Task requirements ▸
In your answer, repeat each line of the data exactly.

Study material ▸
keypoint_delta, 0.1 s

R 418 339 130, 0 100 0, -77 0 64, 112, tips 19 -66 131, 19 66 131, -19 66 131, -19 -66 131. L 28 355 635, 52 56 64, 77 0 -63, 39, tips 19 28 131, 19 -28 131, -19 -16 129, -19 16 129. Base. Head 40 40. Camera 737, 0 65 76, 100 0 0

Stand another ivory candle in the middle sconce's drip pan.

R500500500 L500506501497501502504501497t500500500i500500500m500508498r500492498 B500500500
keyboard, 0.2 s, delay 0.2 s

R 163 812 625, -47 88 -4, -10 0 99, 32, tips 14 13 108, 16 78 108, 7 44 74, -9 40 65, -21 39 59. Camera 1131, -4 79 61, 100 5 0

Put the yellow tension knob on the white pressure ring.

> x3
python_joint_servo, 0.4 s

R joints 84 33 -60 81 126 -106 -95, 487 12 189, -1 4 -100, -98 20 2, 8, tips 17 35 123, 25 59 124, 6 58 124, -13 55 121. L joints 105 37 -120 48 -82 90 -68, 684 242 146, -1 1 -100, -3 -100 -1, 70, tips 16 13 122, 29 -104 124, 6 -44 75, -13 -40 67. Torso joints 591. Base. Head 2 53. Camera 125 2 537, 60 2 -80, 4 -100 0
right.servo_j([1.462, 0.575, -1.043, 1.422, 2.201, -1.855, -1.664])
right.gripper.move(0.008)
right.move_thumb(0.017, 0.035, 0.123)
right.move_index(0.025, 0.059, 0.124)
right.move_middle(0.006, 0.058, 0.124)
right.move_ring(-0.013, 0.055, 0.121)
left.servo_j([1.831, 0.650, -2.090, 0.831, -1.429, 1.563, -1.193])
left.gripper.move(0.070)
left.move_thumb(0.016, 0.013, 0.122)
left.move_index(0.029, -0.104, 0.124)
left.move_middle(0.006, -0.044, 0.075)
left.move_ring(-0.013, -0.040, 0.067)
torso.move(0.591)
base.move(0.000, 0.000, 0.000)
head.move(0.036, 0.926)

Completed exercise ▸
keypoint_delta, 0.1 s

R 418 339 130, 0 100 0, -77 0 64, 112, tips 19 -66 131, 19 66 131, -19 66 131, -19 -66 131. L 28 355 635, 52 56 64, 77 0 -63, 39, tips 19 28 131, 19 -28 131, -19 -16 129, -19 16 129. Base. Head 40 40. Camera 737, 0 65 76, 100 0 0

Stand another ivory candle in the middle sconce's drip pan.

R500500500 L500506501497501502504501497t500500500i500500500m500508498r500492498 B500500500
keyboard, 0.2 s, delay 0.2 s

R 163 812 625, -47 88 -4, -10 0 99, 32, tips 14 13 108, 16 78 108, 7 44 74, -9 40 65, -21 39 59. Camera 1131, -4 79 61, 100 5 0

Put the yellow tension knob on the white pressure ring.

> x3
python_joint_servo, 0.4 s

R joints 84 33 -60 81 126 -106 -95, 487 12 189, -1 4 -100, -98 20 2, 8, tips 17 35 123, 25 59 124, 6 58 124, -13 55 121. L joints 105 37 -120 48 -82 90 -68, 684 242 146, -1 1 -100, -3 -100 -1, 70, tips 16 13 122, 29 -104 124, 6 -44 75, -13 -40 67. Torso joints 591. Base. Head 2 53. Camera 125 2 537, 60 2 -80, 4 -100 0
right.servo_j([1.462, 0.575, -1.043, 1.422, 2.201, -1.855, -1.664])
right.gripper.move(0.008)
right.move_thumb(0.017, 0.035, 0.123)
right.move_index(0.025, 0.059, 0.124)
right.move_middle(0.006, 0.058, 0.124)
right.move_ring(-0.013, 0.055, 0.121)
left.servo_j([1.831, 0.650, -2.090, 0.831, -1.429, 1.563, -1.193])
left.gripper.move(0.070)
left.move_thumb(0.016, 0.013, 0.122)
left.move_index(0.029, -0.104, 0.124)
left.move_middle(0.006, -0.044, 0.075)
left.move_ring(-0.013, -0.040, 0.067)
torso.move(0.591)
base.move(0.000, 0.000, 0.000)
head.move(0.036, 0.926)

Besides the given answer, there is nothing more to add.